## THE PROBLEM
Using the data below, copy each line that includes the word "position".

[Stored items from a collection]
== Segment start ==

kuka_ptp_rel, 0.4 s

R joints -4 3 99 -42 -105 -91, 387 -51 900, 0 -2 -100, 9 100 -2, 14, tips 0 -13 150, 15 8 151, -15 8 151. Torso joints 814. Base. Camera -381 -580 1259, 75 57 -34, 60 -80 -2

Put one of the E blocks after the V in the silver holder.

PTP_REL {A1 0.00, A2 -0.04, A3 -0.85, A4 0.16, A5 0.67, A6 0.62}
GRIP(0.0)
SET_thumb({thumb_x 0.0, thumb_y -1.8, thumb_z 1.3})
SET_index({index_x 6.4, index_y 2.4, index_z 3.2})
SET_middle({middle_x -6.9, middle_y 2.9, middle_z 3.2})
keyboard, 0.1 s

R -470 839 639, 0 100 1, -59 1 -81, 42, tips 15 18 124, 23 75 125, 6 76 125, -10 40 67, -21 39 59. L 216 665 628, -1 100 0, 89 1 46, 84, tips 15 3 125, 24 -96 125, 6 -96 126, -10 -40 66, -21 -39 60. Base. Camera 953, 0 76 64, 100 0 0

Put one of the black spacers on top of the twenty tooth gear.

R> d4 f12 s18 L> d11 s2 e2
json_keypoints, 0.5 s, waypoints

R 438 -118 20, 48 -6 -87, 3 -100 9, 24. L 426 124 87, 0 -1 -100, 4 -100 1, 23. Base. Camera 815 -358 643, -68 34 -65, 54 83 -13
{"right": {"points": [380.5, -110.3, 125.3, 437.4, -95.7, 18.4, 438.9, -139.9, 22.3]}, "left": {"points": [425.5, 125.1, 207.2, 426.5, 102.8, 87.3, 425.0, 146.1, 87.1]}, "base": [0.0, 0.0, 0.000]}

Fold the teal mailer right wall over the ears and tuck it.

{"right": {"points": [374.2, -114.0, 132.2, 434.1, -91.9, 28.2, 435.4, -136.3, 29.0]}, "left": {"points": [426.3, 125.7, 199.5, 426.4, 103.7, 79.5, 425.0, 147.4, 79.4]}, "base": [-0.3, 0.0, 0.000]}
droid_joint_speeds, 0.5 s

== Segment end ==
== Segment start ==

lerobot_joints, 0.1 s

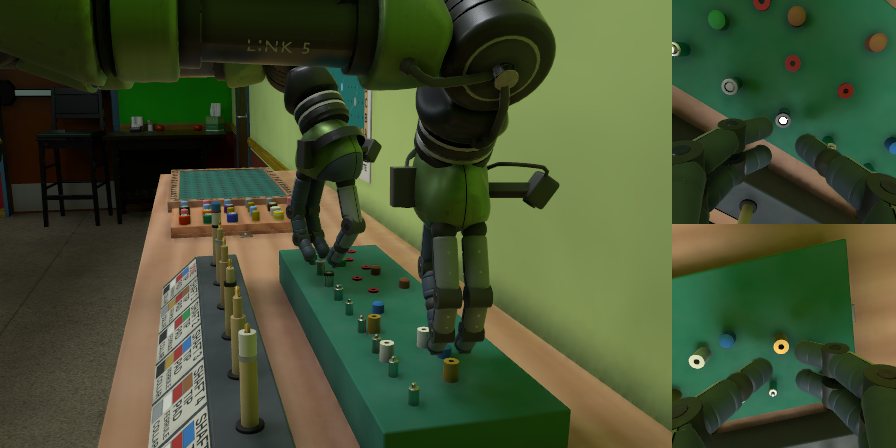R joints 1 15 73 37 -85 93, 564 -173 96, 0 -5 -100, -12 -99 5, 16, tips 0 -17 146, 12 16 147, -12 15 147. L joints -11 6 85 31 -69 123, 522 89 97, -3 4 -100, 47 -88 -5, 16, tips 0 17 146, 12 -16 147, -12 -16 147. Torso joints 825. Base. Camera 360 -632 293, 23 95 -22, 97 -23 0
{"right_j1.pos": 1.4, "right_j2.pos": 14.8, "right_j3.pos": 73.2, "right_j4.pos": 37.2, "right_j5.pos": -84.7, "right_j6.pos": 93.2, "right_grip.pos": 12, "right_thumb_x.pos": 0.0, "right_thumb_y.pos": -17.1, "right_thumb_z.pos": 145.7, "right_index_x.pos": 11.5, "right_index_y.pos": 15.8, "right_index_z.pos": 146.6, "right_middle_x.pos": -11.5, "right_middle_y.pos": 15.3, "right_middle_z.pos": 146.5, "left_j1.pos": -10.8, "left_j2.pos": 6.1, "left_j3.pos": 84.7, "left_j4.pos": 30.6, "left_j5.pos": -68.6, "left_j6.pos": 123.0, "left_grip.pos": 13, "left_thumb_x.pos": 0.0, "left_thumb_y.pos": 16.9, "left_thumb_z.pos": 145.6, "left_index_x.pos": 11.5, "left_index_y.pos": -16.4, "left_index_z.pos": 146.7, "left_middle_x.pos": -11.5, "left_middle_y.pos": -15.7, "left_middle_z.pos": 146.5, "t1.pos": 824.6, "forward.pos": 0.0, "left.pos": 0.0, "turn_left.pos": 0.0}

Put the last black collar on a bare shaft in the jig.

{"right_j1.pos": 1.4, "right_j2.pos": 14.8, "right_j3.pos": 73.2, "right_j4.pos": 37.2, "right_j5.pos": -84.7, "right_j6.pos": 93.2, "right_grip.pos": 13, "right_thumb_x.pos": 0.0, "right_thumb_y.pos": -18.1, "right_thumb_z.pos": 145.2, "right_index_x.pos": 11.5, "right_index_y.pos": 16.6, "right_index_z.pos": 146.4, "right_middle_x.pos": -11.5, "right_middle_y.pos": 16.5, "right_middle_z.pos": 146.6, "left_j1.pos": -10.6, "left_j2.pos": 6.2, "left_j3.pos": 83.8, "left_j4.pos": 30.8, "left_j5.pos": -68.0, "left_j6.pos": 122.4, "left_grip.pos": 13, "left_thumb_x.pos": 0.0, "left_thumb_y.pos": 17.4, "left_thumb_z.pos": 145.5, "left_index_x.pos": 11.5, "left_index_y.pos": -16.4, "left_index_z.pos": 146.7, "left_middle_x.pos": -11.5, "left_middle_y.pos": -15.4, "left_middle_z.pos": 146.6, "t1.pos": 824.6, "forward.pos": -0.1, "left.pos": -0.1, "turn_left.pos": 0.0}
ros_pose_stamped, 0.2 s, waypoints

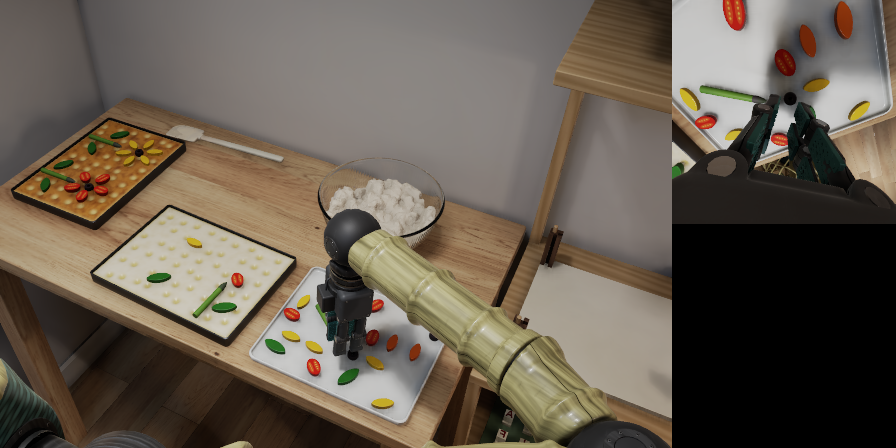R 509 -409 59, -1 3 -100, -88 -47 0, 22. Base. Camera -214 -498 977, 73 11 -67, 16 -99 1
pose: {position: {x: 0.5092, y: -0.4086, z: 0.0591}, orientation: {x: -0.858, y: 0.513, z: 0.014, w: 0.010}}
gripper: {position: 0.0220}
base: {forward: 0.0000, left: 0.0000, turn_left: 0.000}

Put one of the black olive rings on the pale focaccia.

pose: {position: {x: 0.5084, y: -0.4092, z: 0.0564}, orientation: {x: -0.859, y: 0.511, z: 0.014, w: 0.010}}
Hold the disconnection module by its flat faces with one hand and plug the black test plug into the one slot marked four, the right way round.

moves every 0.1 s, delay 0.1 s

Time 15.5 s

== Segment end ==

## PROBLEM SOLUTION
pose: {position: {x: 0.5092, y: -0.4086, z: 0.0591}, orientation: {x: -0.858, y: 0.513, z: 0.014, w: 0.010}}
gripper: {position: 0.0220}
pose: {position: {x: 0.5084, y: -0.4092, z: 0.0564}, orientation: {x: -0.859, y: 0.511, z: 0.014, w: 0.010}}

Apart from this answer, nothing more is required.